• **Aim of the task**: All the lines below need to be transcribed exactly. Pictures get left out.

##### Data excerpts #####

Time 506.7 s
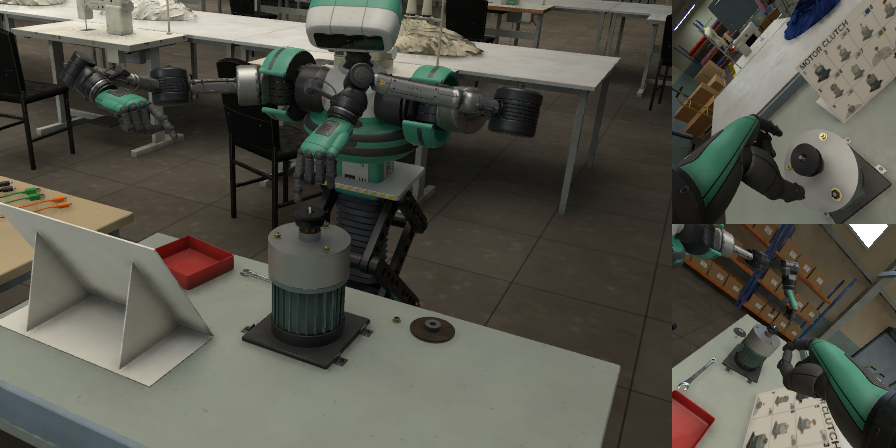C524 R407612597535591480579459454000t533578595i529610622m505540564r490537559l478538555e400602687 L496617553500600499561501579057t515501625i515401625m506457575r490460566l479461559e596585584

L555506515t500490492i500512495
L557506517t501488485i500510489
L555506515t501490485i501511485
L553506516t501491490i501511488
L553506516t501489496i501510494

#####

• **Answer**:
Time 506.7 s
C524 R407612597535591480579459454000t533578595i529610622m505540564r490537559l478538555e400602687 L496617553500600499561501579057t515501625i515401625m506457575r490460566l479461559e596585584

L555506515t500490492i500512495
L557506517t501488485i500510489
L555506515t501490485i501511485
L553506516t501491490i501511488
L553506516t501489496i501510494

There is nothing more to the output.